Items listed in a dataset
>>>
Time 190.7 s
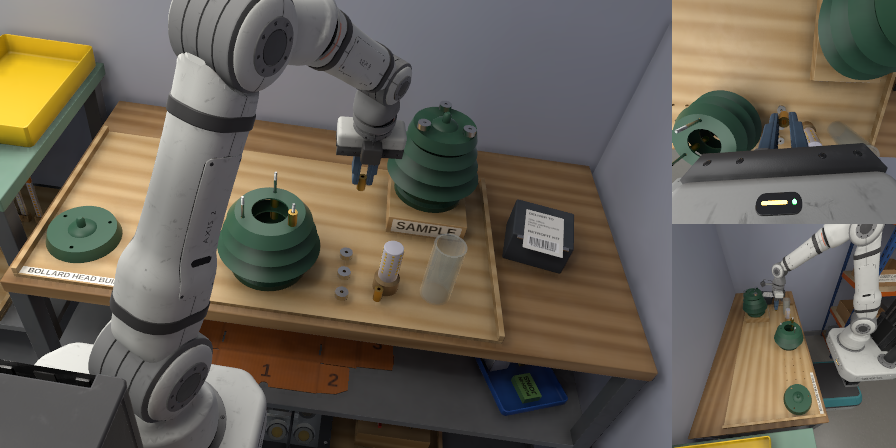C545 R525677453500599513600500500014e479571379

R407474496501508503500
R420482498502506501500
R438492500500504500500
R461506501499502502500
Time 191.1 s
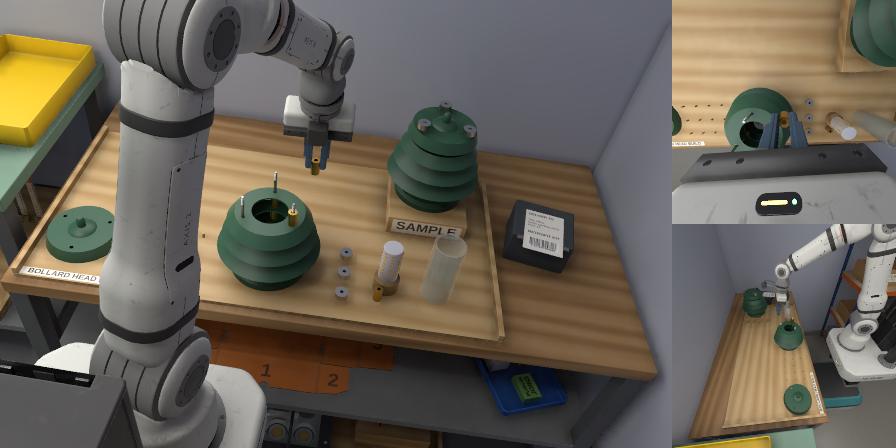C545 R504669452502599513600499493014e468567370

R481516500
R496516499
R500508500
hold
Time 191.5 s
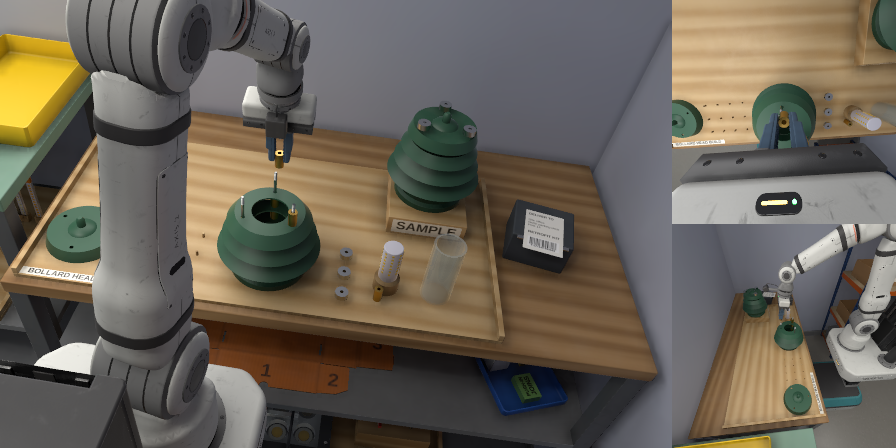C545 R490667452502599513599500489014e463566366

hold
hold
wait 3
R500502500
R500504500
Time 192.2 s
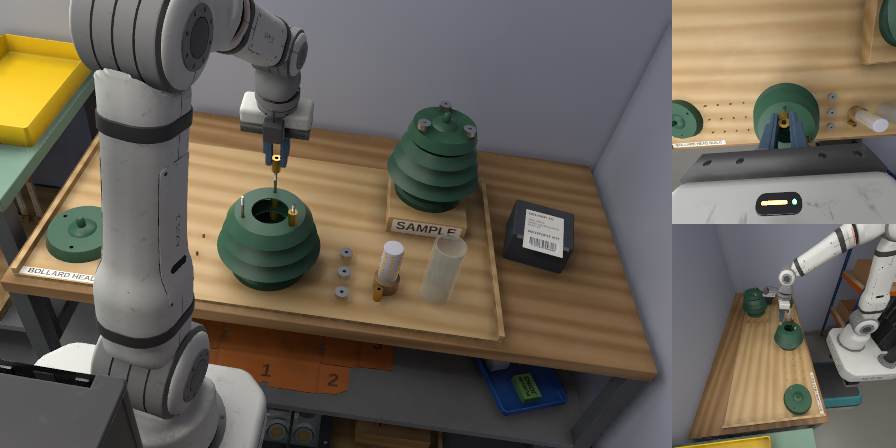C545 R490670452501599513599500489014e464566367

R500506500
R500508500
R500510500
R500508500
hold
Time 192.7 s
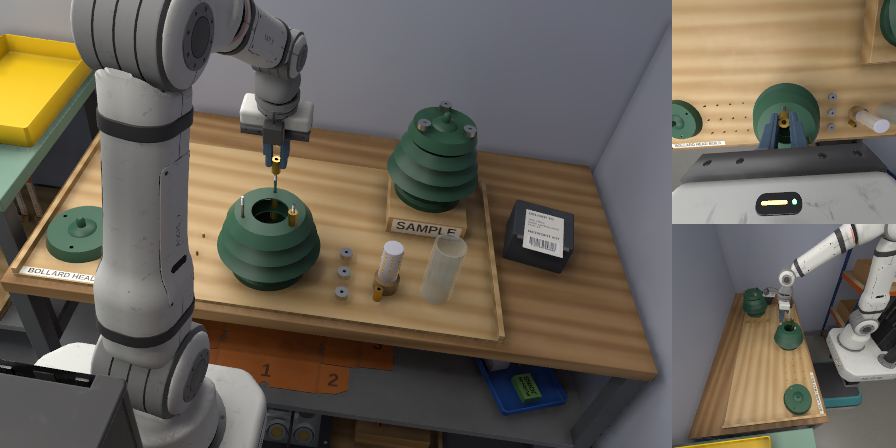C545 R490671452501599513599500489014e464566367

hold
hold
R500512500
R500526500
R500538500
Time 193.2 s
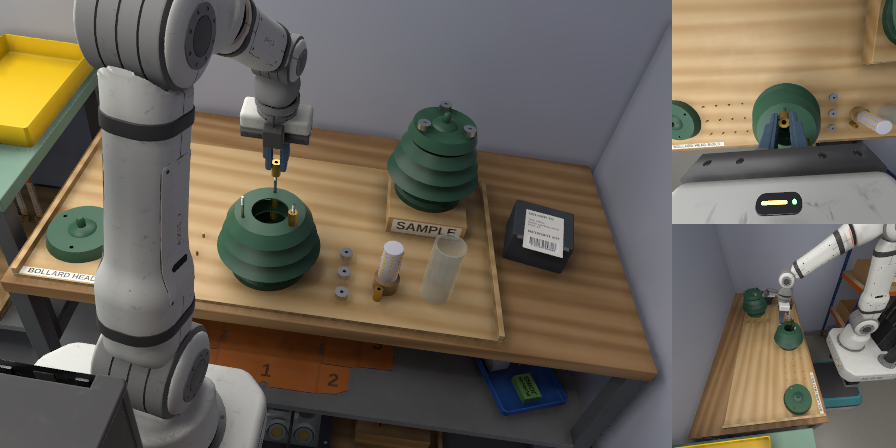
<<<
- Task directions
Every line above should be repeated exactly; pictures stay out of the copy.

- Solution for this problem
Time 190.7 s
C545 R525677453500599513600500500014e479571379

R407474496501508503500
R420482498502506501500
R438492500500504500500
R461506501499502502500
Time 191.1 s
C545 R504669452502599513600499493014e468567370

R481516500
R496516499
R500508500
hold
Time 191.5 s
C545 R490667452502599513599500489014e463566366

hold
hold
wait 3
R500502500
R500504500
Time 192.2 s
C545 R490670452501599513599500489014e464566367

R500506500
R500508500
R500510500
R500508500
hold
Time 192.7 s
C545 R490671452501599513599500489014e464566367

hold
hold
R500512500
R500526500
R500538500
Time 193.2 s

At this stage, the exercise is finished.